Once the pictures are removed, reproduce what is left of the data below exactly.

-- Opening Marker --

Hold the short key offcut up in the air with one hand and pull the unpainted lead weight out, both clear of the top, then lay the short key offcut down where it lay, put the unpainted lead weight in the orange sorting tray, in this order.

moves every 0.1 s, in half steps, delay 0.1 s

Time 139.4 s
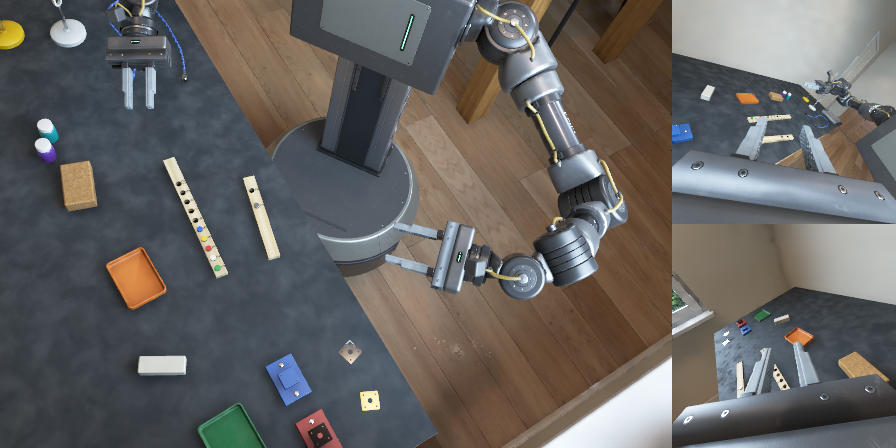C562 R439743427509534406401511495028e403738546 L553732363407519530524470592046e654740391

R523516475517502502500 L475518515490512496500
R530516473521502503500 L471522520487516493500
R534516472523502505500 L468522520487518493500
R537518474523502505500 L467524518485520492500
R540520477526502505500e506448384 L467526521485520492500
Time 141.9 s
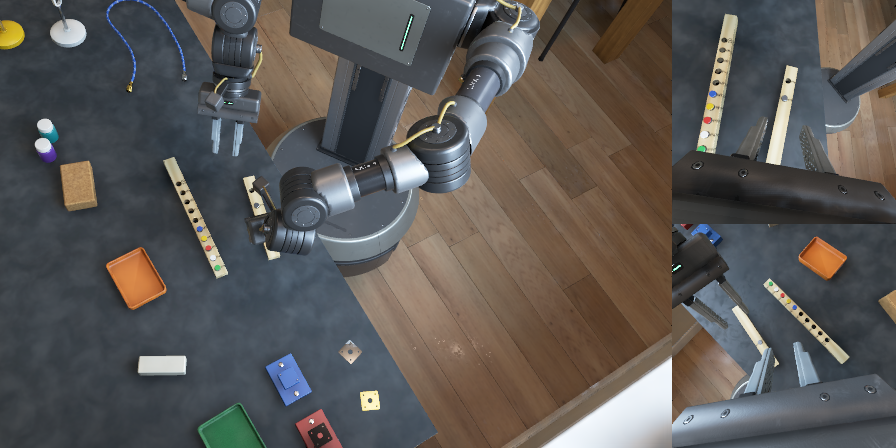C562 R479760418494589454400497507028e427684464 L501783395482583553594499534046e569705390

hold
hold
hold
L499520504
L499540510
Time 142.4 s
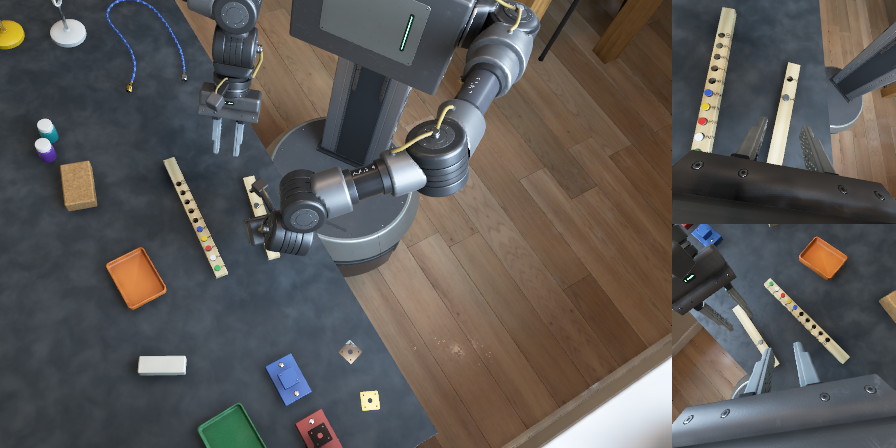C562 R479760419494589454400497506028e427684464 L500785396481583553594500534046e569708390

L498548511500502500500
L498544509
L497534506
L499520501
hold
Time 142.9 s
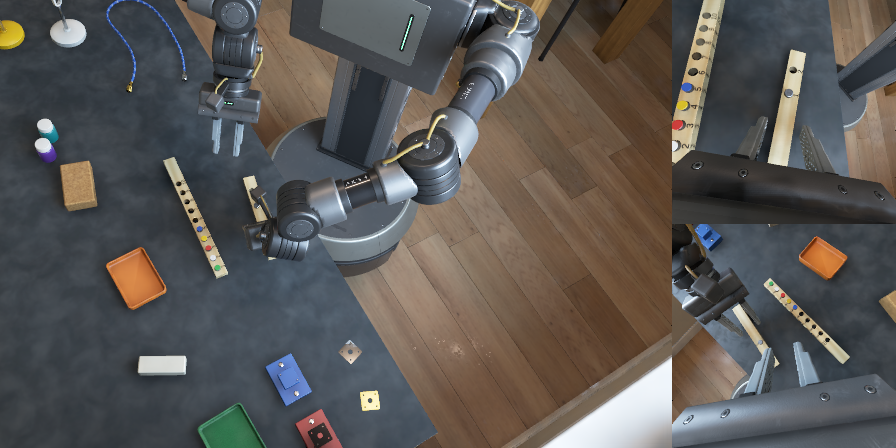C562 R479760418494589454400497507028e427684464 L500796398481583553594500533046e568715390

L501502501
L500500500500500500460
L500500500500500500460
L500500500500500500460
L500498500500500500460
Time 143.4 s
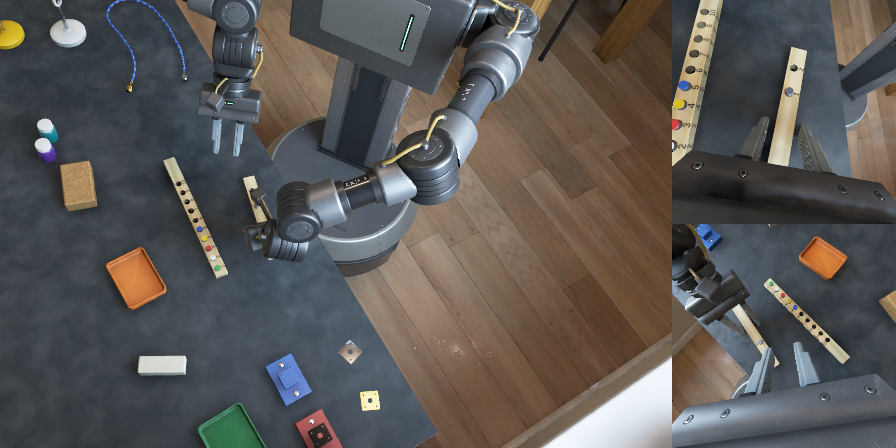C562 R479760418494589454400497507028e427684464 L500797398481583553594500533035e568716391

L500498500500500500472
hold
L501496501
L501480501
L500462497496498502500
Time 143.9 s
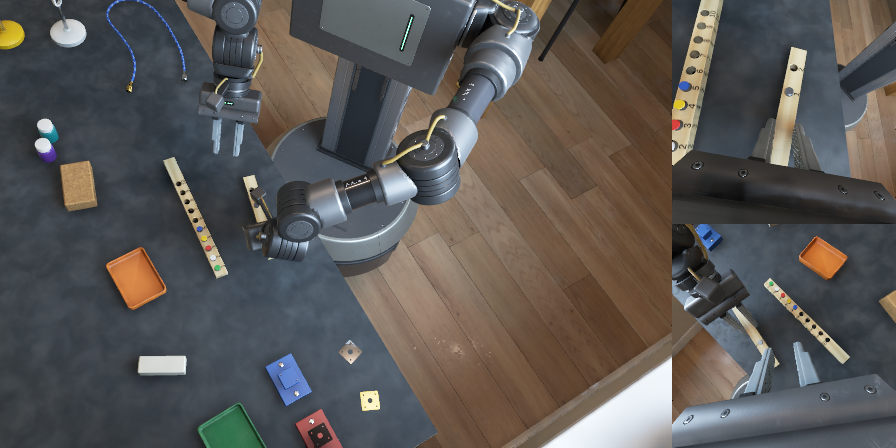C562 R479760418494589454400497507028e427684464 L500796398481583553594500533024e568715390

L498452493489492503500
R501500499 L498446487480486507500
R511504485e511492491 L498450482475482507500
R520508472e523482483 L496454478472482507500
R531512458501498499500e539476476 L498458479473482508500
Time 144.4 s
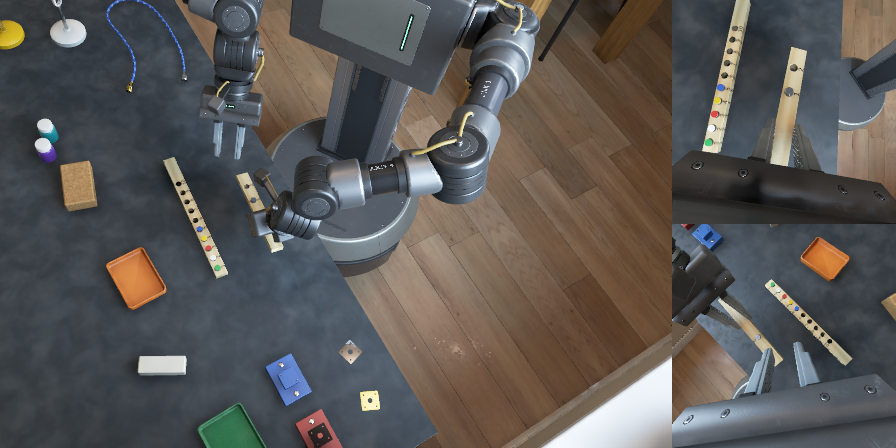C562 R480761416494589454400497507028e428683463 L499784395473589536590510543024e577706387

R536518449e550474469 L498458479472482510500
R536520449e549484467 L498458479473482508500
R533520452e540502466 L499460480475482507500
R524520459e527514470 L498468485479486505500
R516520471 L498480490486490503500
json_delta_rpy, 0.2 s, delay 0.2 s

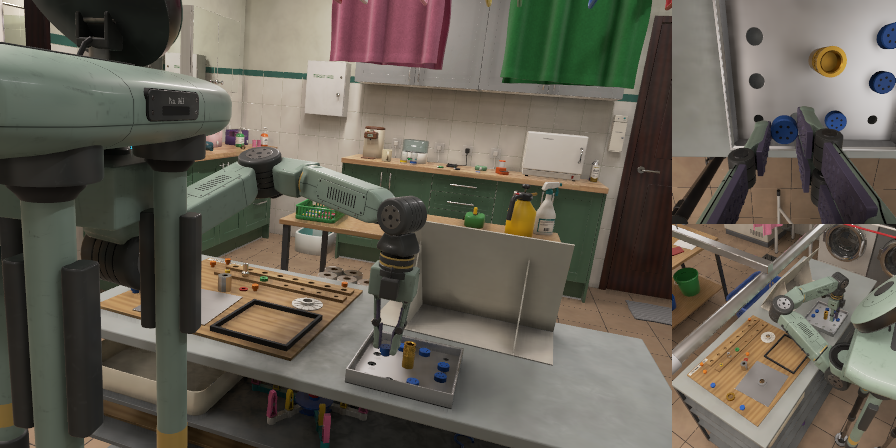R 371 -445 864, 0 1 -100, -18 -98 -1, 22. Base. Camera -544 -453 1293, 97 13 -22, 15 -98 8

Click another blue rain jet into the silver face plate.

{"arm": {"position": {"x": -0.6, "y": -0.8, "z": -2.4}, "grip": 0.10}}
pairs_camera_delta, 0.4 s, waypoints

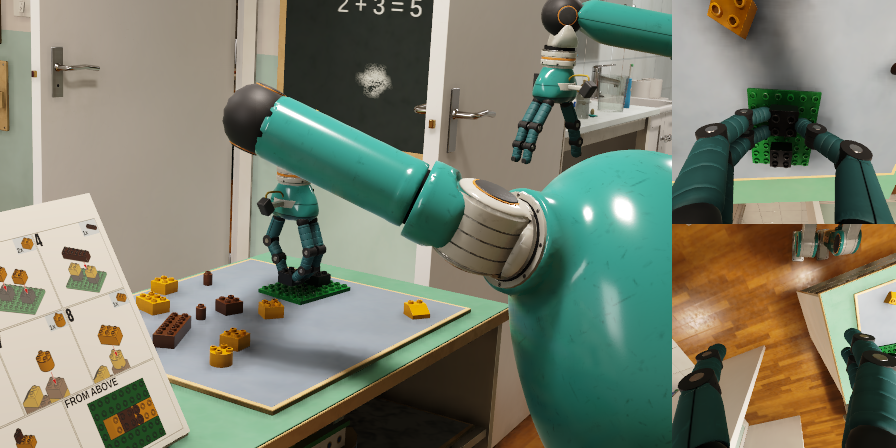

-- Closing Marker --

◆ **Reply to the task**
Hold the short key offcut up in the air with one hand and pull the unpainted lead weight out, both clear of the top, then lay the short key offcut down where it lay, put the unpainted lead weight in the orange sorting tray, in this order.

moves every 0.1 s, in half steps, delay 0.1 s

Time 139.4 s
C562 R439743427509534406401511495028e403738546 L553732363407519530524470592046e654740391

R523516475517502502500 L475518515490512496500
R530516473521502503500 L471522520487516493500
R534516472523502505500 L468522520487518493500
R537518474523502505500 L467524518485520492500
R540520477526502505500e506448384 L467526521485520492500
Time 141.9 s
C562 R479760418494589454400497507028e427684464 L501783395482583553594499534046e569705390

hold
hold
hold
L499520504
L499540510
Time 142.4 s
C562 R479760419494589454400497506028e427684464 L500785396481583553594500534046e569708390

L498548511500502500500
L498544509
L497534506
L499520501
hold
Time 142.9 s
C562 R479760418494589454400497507028e427684464 L500796398481583553594500533046e568715390

L501502501
L500500500500500500460
L500500500500500500460
L500500500500500500460
L500498500500500500460
Time 143.4 s
C562 R479760418494589454400497507028e427684464 L500797398481583553594500533035e568716391

L500498500500500500472
hold
L501496501
L501480501
L500462497496498502500
Time 143.9 s
C562 R479760418494589454400497507028e427684464 L500796398481583553594500533024e568715390

L498452493489492503500
R501500499 L498446487480486507500
R511504485e511492491 L498450482475482507500
R520508472e523482483 L496454478472482507500
R531512458501498499500e539476476 L498458479473482508500
Time 144.4 s
C562 R480761416494589454400497507028e428683463 L499784395473589536590510543024e577706387

R536518449e550474469 L498458479472482510500
R536520449e549484467 L498458479473482508500
R533520452e540502466 L499460480475482507500
R524520459e527514470 L498468485479486505500
R516520471 L498480490486490503500
json_delta_rpy, 0.2 s, delay 0.2 s

R 371 -445 864, 0 1 -100, -18 -98 -1, 22. Base. Camera -544 -453 1293, 97 13 -22, 15 -98 8

Click another blue rain jet into the silver face plate.

{"arm": {"position": {"x": -0.6, "y": -0.8, "z": -2.4}, "grip": 0.10}}
pairs_camera_delta, 0.4 s, waypoints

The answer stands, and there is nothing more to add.